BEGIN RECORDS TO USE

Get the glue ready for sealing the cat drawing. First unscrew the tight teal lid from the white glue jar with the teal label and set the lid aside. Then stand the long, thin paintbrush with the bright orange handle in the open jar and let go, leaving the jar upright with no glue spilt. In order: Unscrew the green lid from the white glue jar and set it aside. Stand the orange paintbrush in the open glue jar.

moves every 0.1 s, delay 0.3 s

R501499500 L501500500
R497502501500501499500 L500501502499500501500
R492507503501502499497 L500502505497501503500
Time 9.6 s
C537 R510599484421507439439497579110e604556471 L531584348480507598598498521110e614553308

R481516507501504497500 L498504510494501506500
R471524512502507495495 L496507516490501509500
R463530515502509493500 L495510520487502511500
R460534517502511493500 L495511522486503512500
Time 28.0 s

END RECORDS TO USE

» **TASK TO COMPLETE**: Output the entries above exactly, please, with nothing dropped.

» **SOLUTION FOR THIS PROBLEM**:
Get the glue ready for sealing the cat drawing. First unscrew the tight teal lid from the white glue jar with the teal label and set the lid aside. Then stand the long, thin paintbrush with the bright orange handle in the open jar and let go, leaving the jar upright with no glue spilt. In order: Unscrew the green lid from the white glue jar and set it aside. Stand the orange paintbrush in the open glue jar.

moves every 0.1 s, delay 0.3 s

R501499500 L501500500
R497502501500501499500 L500501502499500501500
R492507503501502499497 L500502505497501503500
Time 9.6 s
C537 R510599484421507439439497579110e604556471 L531584348480507598598498521110e614553308

R481516507501504497500 L498504510494501506500
R471524512502507495495 L496507516490501509500
R463530515502509493500 L495510520487502511500
R460534517502511493500 L495511522486503512500
Time 28.0 s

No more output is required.